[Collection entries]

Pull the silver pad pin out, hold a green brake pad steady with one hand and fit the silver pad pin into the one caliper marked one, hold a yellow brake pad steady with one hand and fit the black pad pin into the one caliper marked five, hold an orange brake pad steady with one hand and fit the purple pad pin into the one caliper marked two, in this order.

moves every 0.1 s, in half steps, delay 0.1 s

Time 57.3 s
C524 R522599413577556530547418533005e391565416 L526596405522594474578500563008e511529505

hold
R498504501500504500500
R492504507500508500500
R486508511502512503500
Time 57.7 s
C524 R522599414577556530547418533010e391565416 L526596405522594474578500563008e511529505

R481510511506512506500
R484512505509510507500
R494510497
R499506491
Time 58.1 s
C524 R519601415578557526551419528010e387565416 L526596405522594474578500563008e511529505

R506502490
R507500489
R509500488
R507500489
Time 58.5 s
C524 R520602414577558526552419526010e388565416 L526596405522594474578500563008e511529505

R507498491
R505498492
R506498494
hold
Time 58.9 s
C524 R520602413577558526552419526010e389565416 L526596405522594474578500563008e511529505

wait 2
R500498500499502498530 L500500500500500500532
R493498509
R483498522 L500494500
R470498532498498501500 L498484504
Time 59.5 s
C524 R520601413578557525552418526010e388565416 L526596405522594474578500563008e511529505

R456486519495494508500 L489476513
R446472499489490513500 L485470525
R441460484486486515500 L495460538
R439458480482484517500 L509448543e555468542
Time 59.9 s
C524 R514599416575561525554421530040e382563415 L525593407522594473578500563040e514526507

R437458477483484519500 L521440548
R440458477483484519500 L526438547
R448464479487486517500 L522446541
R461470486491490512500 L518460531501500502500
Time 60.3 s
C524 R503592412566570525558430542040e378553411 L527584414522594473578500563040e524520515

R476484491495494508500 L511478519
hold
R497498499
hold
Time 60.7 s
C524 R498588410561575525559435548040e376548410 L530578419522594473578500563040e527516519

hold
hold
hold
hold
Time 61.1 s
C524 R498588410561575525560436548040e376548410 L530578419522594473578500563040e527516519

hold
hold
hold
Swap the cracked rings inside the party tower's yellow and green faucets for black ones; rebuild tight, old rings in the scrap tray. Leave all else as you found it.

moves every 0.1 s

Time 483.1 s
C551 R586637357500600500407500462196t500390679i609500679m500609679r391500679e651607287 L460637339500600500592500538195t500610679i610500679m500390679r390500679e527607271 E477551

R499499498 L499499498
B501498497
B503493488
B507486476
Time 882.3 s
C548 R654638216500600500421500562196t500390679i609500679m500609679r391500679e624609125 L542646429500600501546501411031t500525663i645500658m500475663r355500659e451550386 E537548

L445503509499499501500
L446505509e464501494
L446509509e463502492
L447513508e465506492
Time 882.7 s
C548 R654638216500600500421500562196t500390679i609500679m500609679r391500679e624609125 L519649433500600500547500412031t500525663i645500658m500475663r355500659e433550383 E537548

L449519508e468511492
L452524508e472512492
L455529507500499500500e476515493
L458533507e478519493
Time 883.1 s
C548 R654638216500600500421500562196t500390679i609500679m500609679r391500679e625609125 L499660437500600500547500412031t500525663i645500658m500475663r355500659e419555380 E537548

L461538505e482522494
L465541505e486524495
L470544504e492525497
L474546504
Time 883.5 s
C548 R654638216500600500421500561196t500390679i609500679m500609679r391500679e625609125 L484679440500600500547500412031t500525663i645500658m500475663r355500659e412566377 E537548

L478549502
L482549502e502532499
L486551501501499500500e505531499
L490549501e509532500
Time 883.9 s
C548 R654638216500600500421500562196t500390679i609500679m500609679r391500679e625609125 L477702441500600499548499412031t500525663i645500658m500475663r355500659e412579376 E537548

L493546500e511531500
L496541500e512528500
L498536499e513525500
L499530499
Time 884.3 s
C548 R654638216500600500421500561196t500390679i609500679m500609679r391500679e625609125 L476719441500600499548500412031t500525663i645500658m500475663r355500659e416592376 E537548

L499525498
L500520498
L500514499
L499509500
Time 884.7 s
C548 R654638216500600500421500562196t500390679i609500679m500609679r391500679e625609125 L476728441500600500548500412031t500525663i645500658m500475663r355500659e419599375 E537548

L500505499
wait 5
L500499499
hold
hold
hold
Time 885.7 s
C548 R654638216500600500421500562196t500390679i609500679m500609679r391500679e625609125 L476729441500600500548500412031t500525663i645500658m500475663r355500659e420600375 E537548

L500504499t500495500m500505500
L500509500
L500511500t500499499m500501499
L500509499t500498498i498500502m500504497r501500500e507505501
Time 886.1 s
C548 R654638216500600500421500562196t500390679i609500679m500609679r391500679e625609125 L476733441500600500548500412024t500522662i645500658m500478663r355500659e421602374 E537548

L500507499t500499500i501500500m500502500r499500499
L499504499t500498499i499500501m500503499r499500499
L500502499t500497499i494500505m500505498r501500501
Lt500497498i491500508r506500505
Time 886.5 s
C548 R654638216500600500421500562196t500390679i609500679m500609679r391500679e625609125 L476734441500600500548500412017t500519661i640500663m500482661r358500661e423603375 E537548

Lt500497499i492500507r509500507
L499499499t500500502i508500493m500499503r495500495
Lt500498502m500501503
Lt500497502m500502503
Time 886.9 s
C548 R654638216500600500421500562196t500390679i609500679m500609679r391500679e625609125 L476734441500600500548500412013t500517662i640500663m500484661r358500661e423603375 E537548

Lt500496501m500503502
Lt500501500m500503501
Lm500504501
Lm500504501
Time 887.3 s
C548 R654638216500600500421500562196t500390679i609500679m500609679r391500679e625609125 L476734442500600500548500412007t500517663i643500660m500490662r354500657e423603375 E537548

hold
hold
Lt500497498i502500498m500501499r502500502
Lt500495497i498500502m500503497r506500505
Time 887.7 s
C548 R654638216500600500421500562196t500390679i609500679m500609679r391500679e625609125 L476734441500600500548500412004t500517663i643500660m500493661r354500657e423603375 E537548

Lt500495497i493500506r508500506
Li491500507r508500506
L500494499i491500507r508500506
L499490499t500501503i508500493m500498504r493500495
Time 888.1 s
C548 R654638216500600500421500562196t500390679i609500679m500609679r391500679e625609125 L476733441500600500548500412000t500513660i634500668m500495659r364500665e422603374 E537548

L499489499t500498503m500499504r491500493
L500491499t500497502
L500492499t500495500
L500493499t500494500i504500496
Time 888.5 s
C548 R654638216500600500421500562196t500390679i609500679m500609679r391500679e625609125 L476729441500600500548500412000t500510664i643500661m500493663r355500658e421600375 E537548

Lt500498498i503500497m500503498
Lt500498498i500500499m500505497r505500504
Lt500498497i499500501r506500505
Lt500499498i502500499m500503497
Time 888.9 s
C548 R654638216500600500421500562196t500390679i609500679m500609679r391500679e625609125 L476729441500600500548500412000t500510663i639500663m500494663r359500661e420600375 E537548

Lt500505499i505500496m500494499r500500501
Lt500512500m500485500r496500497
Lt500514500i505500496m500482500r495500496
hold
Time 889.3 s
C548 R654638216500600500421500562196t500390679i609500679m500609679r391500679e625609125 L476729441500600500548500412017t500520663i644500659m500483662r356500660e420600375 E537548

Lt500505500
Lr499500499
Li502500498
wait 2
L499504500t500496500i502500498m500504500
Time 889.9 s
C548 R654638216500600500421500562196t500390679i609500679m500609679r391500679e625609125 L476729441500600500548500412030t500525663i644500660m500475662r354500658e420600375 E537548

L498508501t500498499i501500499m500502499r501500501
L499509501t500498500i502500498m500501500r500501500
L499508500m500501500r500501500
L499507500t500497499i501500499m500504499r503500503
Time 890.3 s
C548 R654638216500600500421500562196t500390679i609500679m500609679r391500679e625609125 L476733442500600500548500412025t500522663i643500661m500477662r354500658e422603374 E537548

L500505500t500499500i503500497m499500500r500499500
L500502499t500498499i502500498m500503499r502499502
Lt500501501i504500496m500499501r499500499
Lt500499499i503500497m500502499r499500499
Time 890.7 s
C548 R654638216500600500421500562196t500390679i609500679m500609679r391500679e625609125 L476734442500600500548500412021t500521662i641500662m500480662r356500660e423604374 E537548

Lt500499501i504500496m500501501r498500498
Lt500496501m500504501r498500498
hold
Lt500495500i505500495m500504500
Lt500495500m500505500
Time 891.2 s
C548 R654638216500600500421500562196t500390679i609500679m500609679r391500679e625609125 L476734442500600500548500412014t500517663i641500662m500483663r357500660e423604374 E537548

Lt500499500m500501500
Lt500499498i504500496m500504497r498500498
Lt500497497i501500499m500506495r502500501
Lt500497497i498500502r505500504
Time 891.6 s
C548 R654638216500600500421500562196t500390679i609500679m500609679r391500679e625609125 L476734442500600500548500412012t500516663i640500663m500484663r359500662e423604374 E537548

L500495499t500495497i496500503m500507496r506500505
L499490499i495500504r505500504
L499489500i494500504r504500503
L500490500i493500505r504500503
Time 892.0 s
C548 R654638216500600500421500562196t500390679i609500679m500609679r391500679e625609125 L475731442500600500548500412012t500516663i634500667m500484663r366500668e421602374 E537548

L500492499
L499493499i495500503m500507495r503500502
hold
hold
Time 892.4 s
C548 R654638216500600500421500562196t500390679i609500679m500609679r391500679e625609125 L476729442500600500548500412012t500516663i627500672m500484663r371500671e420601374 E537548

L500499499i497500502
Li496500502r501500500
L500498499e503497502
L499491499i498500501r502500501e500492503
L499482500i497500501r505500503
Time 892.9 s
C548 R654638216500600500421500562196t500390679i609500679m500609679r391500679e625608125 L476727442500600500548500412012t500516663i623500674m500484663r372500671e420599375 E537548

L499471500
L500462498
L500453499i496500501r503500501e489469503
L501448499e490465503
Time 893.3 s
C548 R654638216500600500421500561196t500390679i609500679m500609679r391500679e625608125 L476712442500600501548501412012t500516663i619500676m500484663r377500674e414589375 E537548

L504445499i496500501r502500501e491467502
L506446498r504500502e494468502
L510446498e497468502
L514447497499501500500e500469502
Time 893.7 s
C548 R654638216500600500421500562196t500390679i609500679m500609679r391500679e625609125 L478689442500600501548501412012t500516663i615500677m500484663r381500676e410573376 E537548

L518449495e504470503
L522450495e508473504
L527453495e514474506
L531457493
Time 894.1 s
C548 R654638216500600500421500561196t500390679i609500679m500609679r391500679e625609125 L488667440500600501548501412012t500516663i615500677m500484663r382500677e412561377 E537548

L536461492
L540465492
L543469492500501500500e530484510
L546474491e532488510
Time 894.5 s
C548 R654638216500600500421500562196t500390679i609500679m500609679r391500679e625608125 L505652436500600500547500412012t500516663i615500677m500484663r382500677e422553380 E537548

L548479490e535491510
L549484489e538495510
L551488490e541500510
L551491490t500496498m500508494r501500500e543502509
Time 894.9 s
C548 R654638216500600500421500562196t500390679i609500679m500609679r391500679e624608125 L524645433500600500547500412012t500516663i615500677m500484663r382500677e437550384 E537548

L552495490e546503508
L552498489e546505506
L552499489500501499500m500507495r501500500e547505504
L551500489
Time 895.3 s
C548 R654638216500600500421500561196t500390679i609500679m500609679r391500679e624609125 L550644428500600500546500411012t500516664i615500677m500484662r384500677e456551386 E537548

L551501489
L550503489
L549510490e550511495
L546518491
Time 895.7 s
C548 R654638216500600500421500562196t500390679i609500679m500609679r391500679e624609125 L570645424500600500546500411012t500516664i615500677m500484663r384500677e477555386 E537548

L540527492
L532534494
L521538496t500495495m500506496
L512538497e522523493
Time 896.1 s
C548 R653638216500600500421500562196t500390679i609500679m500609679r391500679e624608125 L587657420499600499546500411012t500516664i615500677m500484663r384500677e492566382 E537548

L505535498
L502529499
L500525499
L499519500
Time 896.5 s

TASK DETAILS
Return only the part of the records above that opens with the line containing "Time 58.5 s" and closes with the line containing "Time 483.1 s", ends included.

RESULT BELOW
Time 58.5 s
C524 R520602414577558526552419526010e388565416 L526596405522594474578500563008e511529505

R507498491
R505498492
R506498494
hold
Time 58.9 s
C524 R520602413577558526552419526010e389565416 L526596405522594474578500563008e511529505

wait 2
R500498500499502498530 L500500500500500500532
R493498509
R483498522 L500494500
R470498532498498501500 L498484504
Time 59.5 s
C524 R520601413578557525552418526010e388565416 L526596405522594474578500563008e511529505

R456486519495494508500 L489476513
R446472499489490513500 L485470525
R441460484486486515500 L495460538
R439458480482484517500 L509448543e555468542
Time 59.9 s
C524 R514599416575561525554421530040e382563415 L525593407522594473578500563040e514526507

R437458477483484519500 L521440548
R440458477483484519500 L526438547
R448464479487486517500 L522446541
R461470486491490512500 L518460531501500502500
Time 60.3 s
C524 R503592412566570525558430542040e378553411 L527584414522594473578500563040e524520515

R476484491495494508500 L511478519
hold
R497498499
hold
Time 60.7 s
C524 R498588410561575525559435548040e376548410 L530578419522594473578500563040e527516519

hold
hold
hold
hold
Time 61.1 s
C524 R498588410561575525560436548040e376548410 L530578419522594473578500563040e527516519

hold
hold
hold
Swap the cracked rings inside the party tower's yellow and green faucets for black ones; rebuild tight, old rings in the scrap tray. Leave all else as you found it.

moves every 0.1 s

Time 483.1 s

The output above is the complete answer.